How to configure a Kubernetes Multi-Pod Deployment

DeploymentKubernetesContainersGoogle Kubernetes-EngineKubernetes Pod

Deployment Problem Overview


I would like to deploy an application cluster by managing my deployment via k8s Deployment object. The documentation has me extremely confused. My basic layout has the following components that scale independently:

  1. API server
  2. UI server
  3. Redis cache
  4. Timer/Scheduled task server

Technically, all 4 above belong in separate pods that are scaled independently.

My questions are:

  1. Do I need to create pod.yml files and then somehow reference them in deployment.yml file or can a deployment file also embed pod definitions?
  2. K8s documentation seems to imply that the spec portion of Deployment is equivalent to defining one pod. Is that correct?
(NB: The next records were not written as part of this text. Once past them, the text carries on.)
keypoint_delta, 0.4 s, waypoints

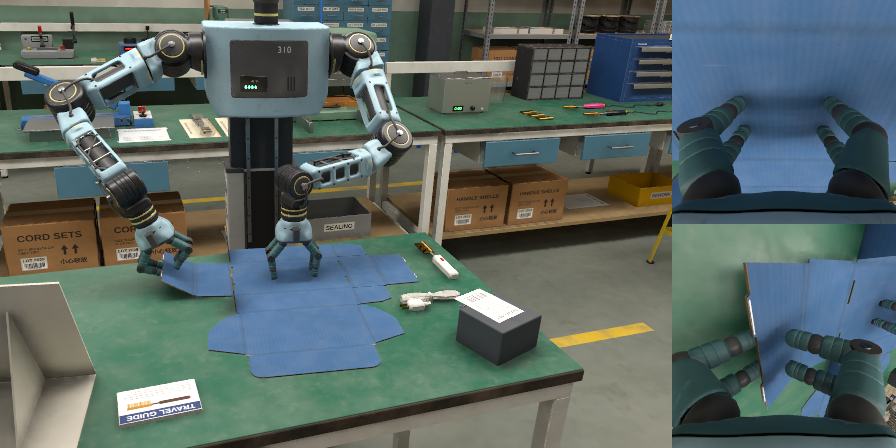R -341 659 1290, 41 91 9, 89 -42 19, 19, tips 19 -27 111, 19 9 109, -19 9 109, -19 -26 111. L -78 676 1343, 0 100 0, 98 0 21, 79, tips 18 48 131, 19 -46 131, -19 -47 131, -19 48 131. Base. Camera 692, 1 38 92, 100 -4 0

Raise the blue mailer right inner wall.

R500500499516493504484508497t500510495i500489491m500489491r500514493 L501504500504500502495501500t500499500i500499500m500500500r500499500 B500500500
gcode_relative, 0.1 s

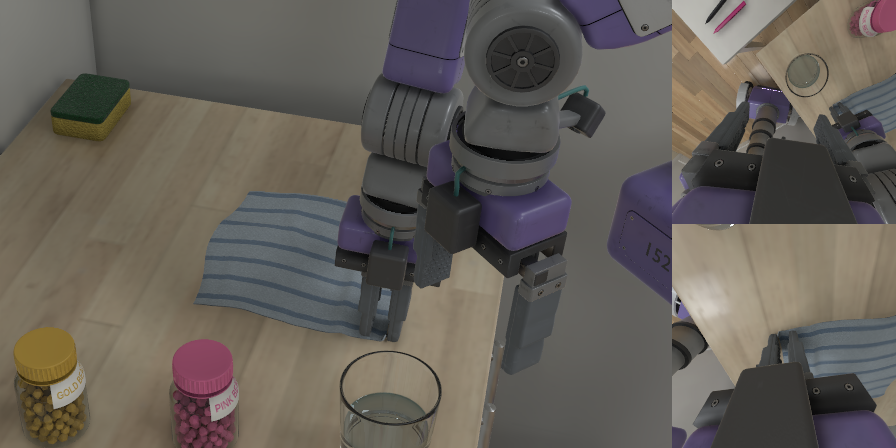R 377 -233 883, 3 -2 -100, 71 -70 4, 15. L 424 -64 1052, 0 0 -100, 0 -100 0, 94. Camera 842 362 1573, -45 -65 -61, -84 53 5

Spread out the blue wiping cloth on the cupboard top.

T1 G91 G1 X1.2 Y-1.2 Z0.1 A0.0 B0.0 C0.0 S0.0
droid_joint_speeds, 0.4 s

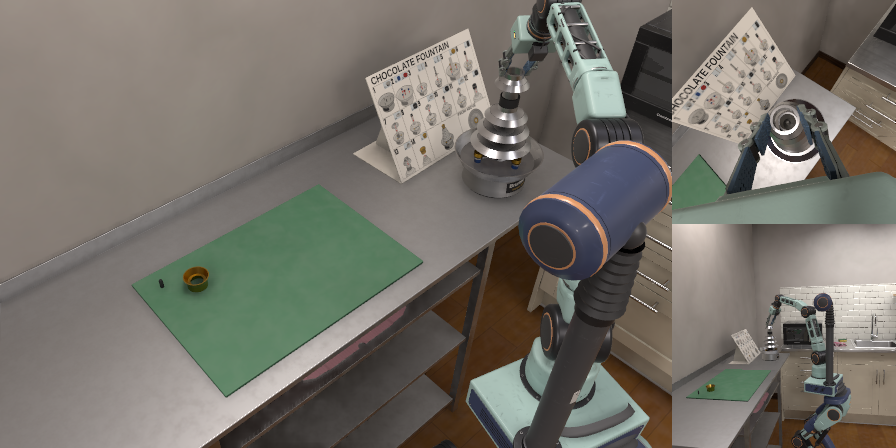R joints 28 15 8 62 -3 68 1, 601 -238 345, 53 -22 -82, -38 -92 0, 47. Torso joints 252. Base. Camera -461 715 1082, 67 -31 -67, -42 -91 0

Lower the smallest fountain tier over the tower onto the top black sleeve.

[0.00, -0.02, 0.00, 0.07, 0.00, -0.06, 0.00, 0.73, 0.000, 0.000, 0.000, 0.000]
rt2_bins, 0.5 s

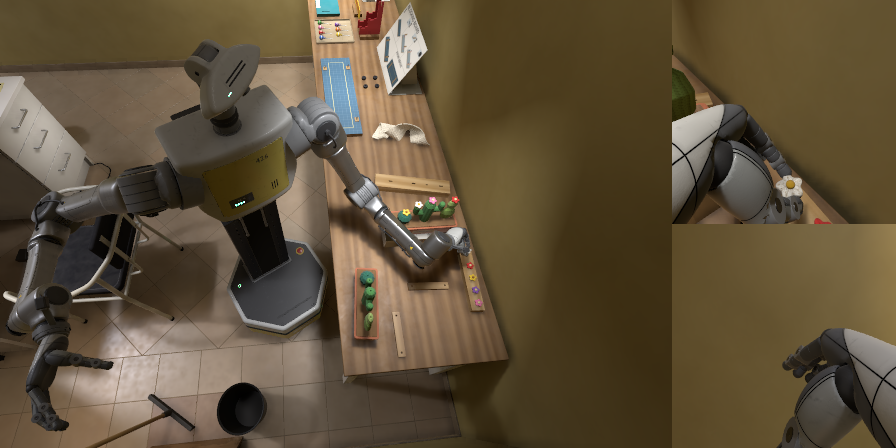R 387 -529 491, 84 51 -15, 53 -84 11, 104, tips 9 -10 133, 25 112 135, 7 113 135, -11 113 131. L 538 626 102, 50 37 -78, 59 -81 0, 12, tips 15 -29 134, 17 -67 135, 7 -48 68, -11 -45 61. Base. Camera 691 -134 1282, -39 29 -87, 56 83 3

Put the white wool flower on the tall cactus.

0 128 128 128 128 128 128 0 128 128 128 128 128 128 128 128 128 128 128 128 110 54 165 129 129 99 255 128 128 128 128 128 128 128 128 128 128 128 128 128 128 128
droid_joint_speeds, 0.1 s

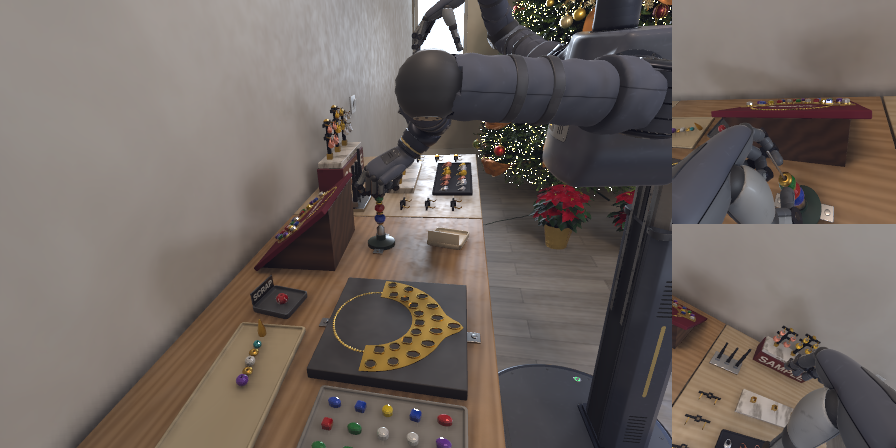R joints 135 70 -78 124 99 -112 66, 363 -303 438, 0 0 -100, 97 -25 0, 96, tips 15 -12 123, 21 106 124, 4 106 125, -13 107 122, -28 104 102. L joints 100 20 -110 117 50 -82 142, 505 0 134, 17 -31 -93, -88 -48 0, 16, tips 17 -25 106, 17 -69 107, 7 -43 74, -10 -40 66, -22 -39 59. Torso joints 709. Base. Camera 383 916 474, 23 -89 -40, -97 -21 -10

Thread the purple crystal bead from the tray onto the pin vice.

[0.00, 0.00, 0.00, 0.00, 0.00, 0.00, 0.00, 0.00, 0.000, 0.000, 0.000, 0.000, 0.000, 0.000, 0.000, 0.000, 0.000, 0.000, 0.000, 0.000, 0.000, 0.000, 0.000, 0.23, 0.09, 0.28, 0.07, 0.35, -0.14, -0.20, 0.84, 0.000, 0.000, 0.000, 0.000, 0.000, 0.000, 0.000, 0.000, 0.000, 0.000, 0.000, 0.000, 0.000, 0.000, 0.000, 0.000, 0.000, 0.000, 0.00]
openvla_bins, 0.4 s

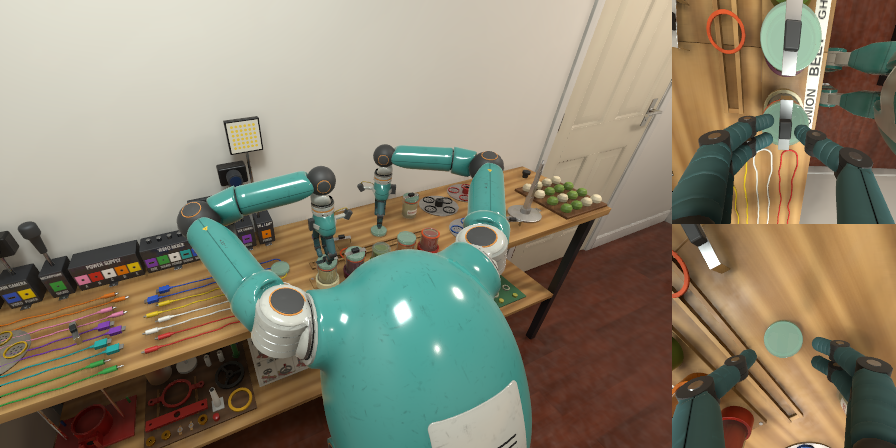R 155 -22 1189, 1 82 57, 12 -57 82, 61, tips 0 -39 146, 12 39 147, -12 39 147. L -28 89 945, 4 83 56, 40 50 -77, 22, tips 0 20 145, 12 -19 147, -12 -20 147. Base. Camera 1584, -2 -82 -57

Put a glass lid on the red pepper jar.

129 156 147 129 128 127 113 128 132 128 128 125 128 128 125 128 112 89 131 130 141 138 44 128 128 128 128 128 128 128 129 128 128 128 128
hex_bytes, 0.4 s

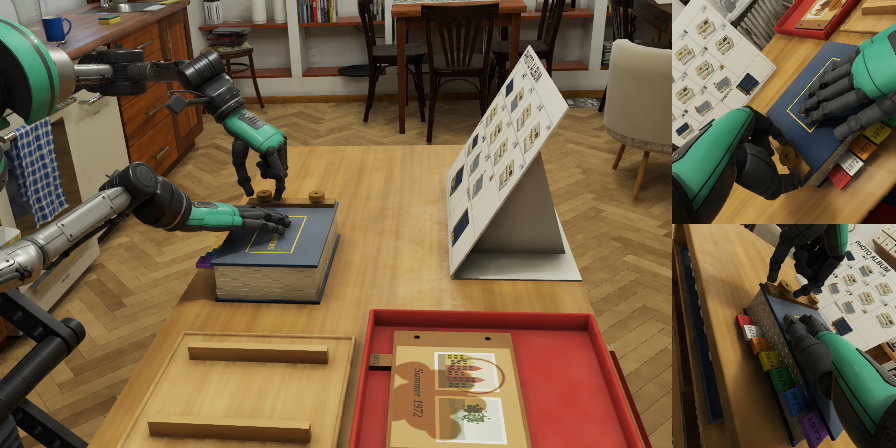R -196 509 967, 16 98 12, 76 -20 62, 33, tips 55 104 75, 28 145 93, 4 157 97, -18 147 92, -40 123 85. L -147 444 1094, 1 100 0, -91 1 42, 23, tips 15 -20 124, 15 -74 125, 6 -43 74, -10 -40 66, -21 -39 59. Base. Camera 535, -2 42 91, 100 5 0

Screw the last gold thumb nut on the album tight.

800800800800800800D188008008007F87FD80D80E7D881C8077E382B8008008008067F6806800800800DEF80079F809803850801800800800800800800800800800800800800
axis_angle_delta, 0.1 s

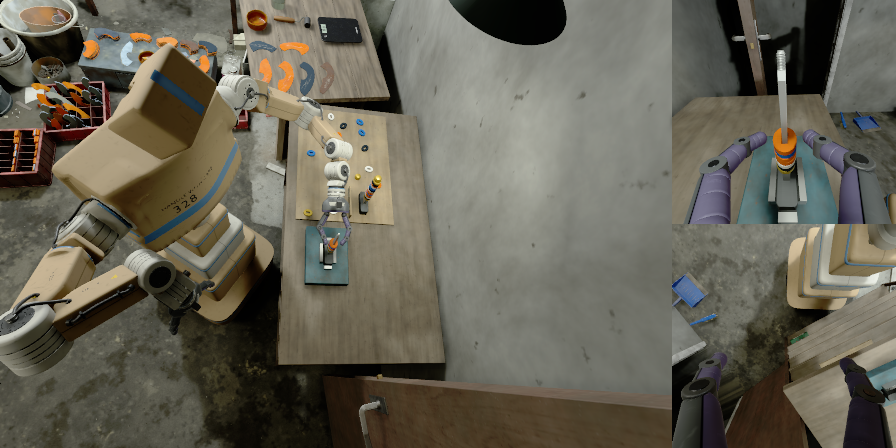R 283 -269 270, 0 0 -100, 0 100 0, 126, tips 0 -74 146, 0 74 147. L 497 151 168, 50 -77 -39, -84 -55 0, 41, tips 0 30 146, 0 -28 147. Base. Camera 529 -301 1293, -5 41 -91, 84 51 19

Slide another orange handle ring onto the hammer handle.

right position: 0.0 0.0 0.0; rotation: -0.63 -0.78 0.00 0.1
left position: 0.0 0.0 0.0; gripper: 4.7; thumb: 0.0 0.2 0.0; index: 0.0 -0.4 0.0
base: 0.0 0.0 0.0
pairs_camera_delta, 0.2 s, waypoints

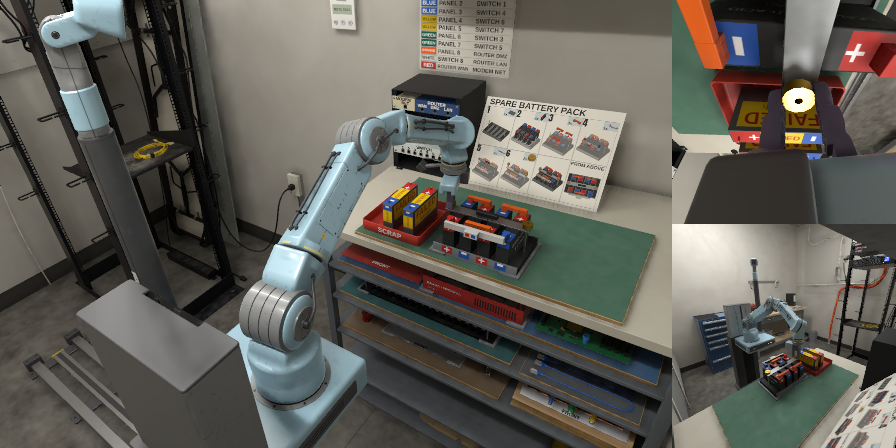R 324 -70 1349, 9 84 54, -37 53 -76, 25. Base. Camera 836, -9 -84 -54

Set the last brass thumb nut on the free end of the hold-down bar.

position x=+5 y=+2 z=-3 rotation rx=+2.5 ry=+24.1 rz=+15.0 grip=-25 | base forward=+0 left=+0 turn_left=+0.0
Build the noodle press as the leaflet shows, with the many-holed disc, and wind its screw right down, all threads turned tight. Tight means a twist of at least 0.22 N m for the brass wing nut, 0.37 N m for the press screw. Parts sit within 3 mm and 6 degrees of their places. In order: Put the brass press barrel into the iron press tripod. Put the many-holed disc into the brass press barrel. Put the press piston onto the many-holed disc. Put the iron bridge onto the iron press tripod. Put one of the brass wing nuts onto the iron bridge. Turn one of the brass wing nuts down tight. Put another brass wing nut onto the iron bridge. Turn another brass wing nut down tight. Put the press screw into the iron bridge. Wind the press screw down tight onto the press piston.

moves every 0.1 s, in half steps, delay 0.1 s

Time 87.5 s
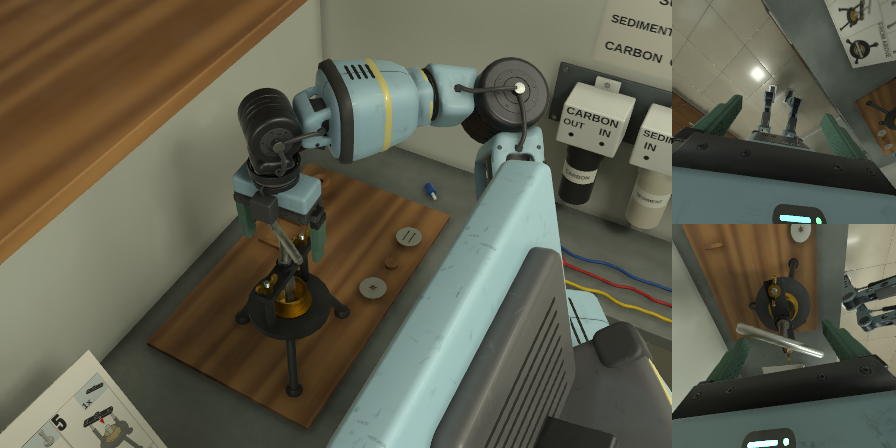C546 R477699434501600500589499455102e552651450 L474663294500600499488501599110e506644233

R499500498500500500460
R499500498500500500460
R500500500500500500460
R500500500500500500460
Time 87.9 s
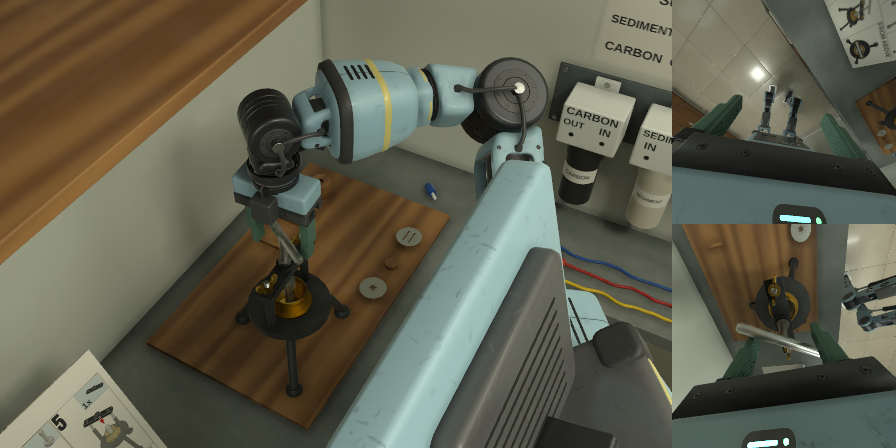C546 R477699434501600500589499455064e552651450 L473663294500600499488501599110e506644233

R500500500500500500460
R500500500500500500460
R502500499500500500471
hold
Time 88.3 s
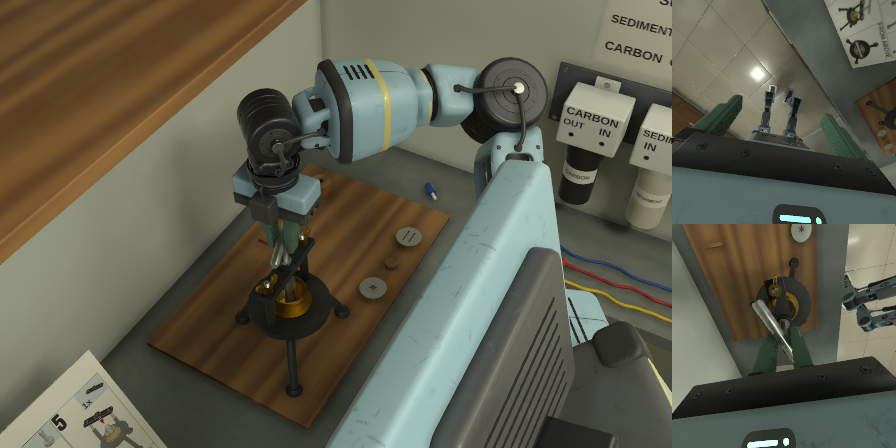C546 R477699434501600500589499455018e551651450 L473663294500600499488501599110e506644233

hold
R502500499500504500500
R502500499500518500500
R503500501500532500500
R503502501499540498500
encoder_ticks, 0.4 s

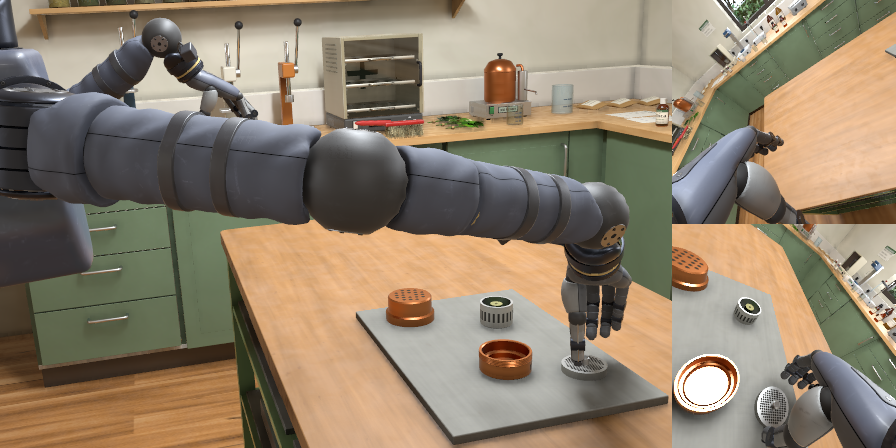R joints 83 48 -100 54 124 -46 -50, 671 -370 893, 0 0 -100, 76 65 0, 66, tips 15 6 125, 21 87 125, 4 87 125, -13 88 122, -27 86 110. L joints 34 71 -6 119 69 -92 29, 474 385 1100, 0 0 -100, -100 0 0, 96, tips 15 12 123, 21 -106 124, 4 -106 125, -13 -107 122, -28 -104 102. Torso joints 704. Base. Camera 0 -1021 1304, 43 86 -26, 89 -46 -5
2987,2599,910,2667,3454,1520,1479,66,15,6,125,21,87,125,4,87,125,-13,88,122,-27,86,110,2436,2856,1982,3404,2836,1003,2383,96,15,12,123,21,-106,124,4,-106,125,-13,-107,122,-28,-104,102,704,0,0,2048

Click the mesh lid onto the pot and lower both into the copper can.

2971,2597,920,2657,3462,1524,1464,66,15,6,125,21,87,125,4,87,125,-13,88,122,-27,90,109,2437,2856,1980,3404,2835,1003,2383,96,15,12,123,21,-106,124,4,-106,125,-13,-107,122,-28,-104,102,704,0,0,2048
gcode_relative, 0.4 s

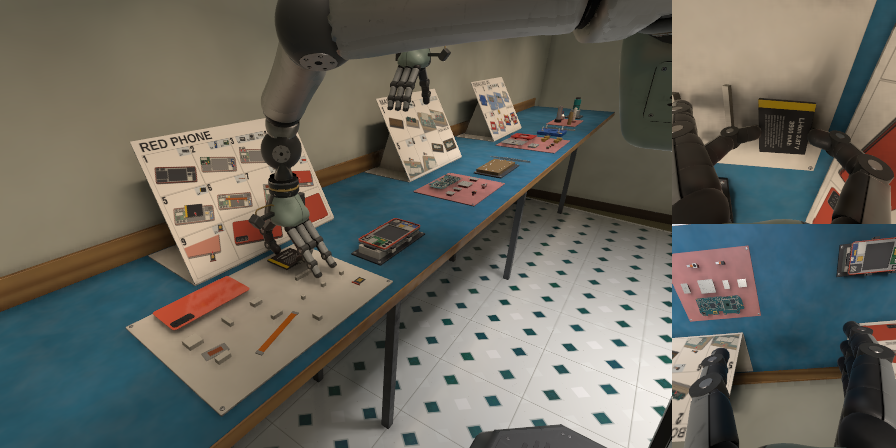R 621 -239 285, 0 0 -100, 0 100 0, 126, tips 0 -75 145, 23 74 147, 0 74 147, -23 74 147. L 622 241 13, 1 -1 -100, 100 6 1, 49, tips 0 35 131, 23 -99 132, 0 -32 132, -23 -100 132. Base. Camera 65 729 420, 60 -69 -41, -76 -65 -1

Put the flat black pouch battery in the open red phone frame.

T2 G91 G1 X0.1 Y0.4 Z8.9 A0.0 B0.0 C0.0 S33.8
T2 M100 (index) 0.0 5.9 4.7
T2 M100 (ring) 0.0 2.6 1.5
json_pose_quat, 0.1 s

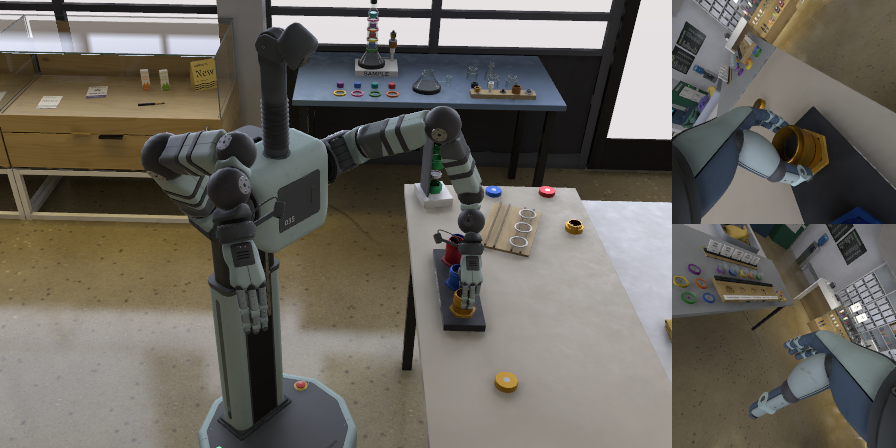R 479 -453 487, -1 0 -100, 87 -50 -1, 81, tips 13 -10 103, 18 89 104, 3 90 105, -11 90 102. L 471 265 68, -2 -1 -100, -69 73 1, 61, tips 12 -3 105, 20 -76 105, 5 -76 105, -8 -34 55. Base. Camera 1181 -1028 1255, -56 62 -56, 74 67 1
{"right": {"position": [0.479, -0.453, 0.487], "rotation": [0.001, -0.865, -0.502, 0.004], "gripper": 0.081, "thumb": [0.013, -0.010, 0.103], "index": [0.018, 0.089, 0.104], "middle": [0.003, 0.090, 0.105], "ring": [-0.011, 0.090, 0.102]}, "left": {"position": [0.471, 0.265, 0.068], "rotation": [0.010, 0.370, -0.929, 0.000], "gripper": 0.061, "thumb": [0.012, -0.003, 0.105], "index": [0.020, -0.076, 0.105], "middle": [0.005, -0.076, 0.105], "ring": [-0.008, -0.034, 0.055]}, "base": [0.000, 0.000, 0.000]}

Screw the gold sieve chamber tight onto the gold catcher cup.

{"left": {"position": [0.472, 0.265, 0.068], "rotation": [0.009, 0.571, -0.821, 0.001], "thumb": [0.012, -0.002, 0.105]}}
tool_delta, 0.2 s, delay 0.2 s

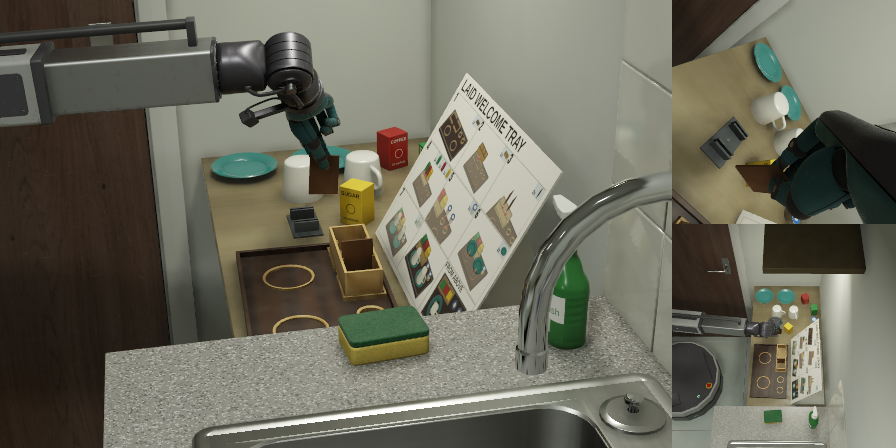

What if I want to declaratively describe multi-pod deployments? Do I do need multiple deployment.yml files?

Deployment Solutions


Solution 1 - Deployment

Pagids answer has most of the basics. You should create 4 Deployments for your scenario. Each deployment will create a ReplicaSet that schedules and supervises the collection of PODs for the Deployment.

Each Deployment will most likely also require a Service in front of it for access. I usually create a single yaml file that has a Deployment and the corresponding Service in it. Here is an example for an nginx.yaml that I use:

apiVersion: v1
kind: Service
metadata:
  annotations:
    service.alpha.kubernetes.io/tolerate-unready-endpoints: "true"
  name: nginx
  labels:
    app: nginx
spec:
  type: NodePort
  ports:
  - port: 80
    name: nginx
    targetPort: 80
    nodePort: 32756
  selector:
    app: nginx
---
apiVersion: extensions/v1beta1
kind: Deployment
metadata:
  name: nginxdeployment
spec:
  replicas: 3
  template:
    metadata:
      labels:
        app: nginx
    spec:
      containers:
      - name: nginxcontainer
        image: nginx:latest
        imagePullPolicy: Always
        ports:
        - containerPort: 80

Here some additional information for clarification:

  • A POD is not a scalable unit. A Deployment that schedules PODs is.
  • A Deployment is meant to represent a single group of PODs fulfilling a single purpose together.
  • You can have many Deployments work together in the virtual network of the cluster.
  • For accessing a Deployment that may consist of many PODs running on different nodes you have to create a Service.
  • Deployments are meant to contain stateless services. If you need to store a state you need to create StatefulSet instead (e.g. for a database service).

Solution 2 - Deployment

You can use the Kubernetes API reference for the Deployment and you'll find that the spec->template field is of type PodTemplateSpec along with the related comment (Template describes the pods that will be created.) it answers you questions. A longer description can of course be found in the Deployment user guide.

To answer your questions...

  1. The Pods are managed by the Deployment and defining them separately doesn't make sense as they are created on demand by the Deployment. Keep in mind that there might be more replicas of the same pod type.

  2. For each of the applications in your list, you'd have to define one Deployment - which also makes sense when it comes to difference replica counts and application rollouts.

  3. you haven't asked that but it's related - along with separate Deployments each of your applications will also need a dedicated Service so the others can access it.

Solution 3 - Deployment

additional information:
API server use deployment
UI server use deployment
Redis cache use statefulset
Timer/Scheduled task server maybe use a statefulset (If your service has some state in)

Attributions

All content for this solution is sourced from the original question on Stackoverflow.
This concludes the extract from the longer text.